Orfeo is seriously unlucky in love and work--and, worse yet, health--but he’s great for Fanny, who discovers in him the kind of mutual, supportive loving that goes beyond sex. Orfeo indulges in lots of dubious mumbo-jumbo but his gifts do seem to help her snag Lothar (Michael von Au)--at least momentarily--the handsome but loutish new manager of their apartment house.

Dorrie does present Orfeo as possessing genuine psychic powers, but it scarcely matters whether we go along with this or not. What he does for Fanny is to build her self-confidence and, more important, break through her self-absorption and self-pity. In doing so, Dorrie gives real substance to the film’s generous doses of kooky froth. Let’s face it, lots of people will have no trouble in recognizing themselves in Fanny to varying degrees.

There’s considerable darkness in “Nobody Loves Me”--Fanny, for example, is taking a course on “conscious dying”--but there’s also considerable sparkle. “Nobody Loves Me” has a blithe, antic spirit that’s hard to resist.
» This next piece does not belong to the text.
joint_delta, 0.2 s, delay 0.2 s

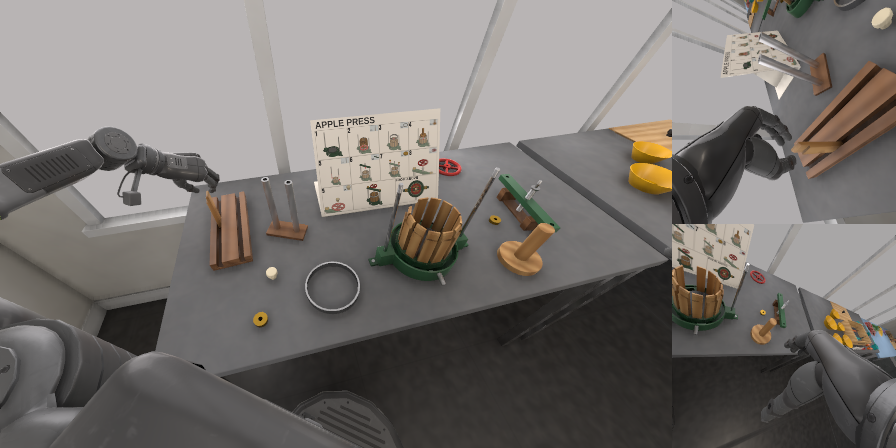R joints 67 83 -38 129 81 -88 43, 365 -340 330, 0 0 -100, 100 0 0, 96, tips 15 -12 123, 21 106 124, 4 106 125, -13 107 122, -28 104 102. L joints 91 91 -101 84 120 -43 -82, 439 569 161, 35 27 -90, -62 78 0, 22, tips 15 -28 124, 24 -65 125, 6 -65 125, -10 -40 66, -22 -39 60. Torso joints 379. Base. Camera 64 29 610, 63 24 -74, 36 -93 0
* Unrated. Times guidelines: The film contains some sex and nudity, some strong language.

‘Nobody Loves Me’

(‘Keiner Liebt Mich’)

Maria Schrader: Fanny Fink

Pierre Sanoussi-Bliss: Orfeo de Altamar

Michael von Au: Lothar Sticker

Elisabeth Trissenaar: Madeleine

A CPF Distribution Inc., release of a Cobra Film production. Writer-director Dorris Dorrie. Producers Gerd Huber, Renate Seefeldt. Cinematographer Helge Wendler. Editor Inez Regnier. Costumes Siegbert Kammerer. Music Niki Reiser. Production designer Tom Schlesinger. Art director Claus Kottman. In German, with English subtitles. Running time: 1 hour, 44 minutes.